Na lição de Oliveira Ascensão, testamento
não pode ser caracterizado apenas como um
ato de disposição de bens, pois deve atender
tanto ao seu aspecto patrimonial quanto
pessoal. Embora seja corrente a concepção de
que a principal vocação da disposição
testamentária é regular a questão patrimonial,
não raro são encontrados em testamentos
disposições tocantes ao reconhecimento de
filhos fruto de relações extraconjugais, a
revogação de testamento anterior, a
designação de tutores ou curadores aos filhos
incapazes do de cujus, a nomeação de
testamenteiro, o perdão a herdeiro excluído por
ter incorrido em uma das hipóteses do artigo
1.814, disposições acerca do enterro,
solenidades post mortem e outras tantas.
Ao regular tais disposições, o legislador
buscou nortear a manifestação de vontade do
testador, de maneira a assegurar a formalidade
e os princípios jurídicos e morais que devem
estar contidos em todos os negócios jurídicos.
Cabe frisar ainda que todas as disposições
acerca da herança devem se originar do ato
causa mortis.
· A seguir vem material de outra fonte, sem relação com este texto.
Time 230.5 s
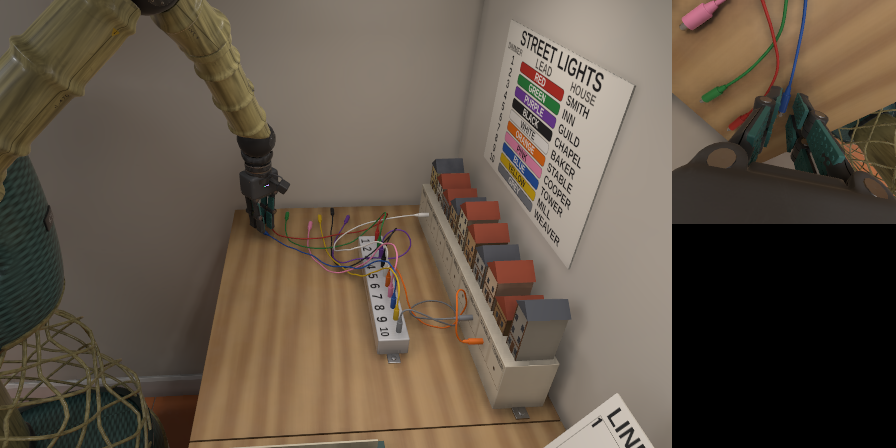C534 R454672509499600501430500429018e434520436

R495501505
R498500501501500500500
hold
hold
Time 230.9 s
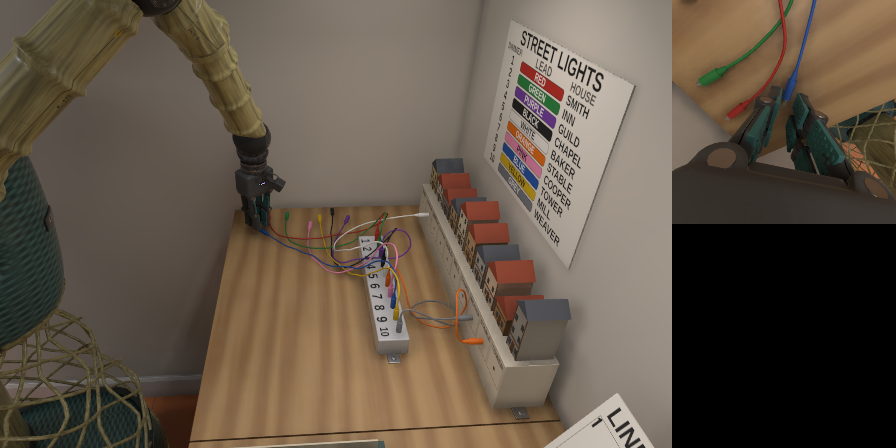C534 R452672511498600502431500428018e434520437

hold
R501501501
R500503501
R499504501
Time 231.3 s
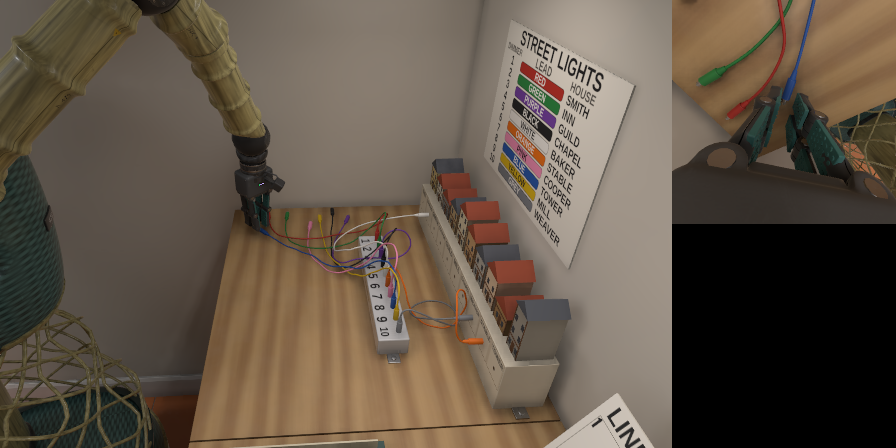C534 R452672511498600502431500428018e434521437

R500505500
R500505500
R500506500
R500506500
Não é possível que haja qualquer
disposição em outros instrumentos contratuais
ou declarações de vontade.
Partindo-se do pressuposto que todo
testamento é um negócio jurídico (ver
comentários ao capítulo I do Título III deste
Livro), como tal deverá ser considerado,
podendo, por conseguinte, conter disposições
que estipulem aos herdeiros condições ou
encargos para que sua situação jurídica se
aperfeiçoe. É importante destacar que não se
admite em nosso Direito a herança a termo,
com exceção do instituto do fideicomisso.
Todavia, nossa doutrina considera que tais
condições devam ser físicas e juridicamente
possíveis, não tendo validade sempre que
versarem sobre questões limitadoras das
liberdades individuais do herdeiro, reputando-
se como não escritas, assim como aquelas que
contrariem normas de ordem pública, v. g.,
considera-se inválida a condição que
estabeleça que o herdeiro nunca deva se
casar, deixar de estudar, converter-se a
determinada religião ou praticar atos ilícitos.
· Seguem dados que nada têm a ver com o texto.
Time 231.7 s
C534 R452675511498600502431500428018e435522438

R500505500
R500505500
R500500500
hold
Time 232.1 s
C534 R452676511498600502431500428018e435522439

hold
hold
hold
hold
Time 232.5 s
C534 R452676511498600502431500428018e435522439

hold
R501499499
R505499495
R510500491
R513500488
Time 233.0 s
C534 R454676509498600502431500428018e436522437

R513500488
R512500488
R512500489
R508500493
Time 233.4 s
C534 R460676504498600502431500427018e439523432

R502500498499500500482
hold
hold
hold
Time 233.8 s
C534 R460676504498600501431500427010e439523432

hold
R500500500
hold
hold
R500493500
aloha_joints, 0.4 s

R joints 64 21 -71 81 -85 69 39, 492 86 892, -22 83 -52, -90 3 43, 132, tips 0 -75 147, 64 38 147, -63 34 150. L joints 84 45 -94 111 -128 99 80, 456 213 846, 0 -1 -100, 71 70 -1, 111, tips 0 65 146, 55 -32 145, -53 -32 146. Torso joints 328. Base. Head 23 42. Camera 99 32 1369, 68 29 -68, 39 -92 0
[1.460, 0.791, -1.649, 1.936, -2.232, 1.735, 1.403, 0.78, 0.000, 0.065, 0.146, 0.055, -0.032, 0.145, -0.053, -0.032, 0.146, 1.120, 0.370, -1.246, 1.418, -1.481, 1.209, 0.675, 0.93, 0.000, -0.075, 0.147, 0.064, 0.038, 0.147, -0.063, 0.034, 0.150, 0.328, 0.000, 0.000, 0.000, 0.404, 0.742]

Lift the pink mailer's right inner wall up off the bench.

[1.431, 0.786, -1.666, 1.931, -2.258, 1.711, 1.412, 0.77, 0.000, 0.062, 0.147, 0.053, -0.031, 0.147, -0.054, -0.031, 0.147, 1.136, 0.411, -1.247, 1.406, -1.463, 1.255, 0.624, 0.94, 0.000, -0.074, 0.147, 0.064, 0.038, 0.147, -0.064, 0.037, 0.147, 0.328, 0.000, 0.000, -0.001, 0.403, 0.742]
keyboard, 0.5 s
Também deve ser relembrada a
concepção existente no direito brasileiro de que
apenas as pessoas podem ser consideradas
sujeitos de uma relação jurídica, logo, podendo
ser beneficiadas em testamento. Não há a
possibilidade de se testar em favor de coisas
ou animais, salvo se beneficiá-los
indiretamente mediante disposição
testamentária que determine que o herdeiro
deva zelar por um desses objetos de direito.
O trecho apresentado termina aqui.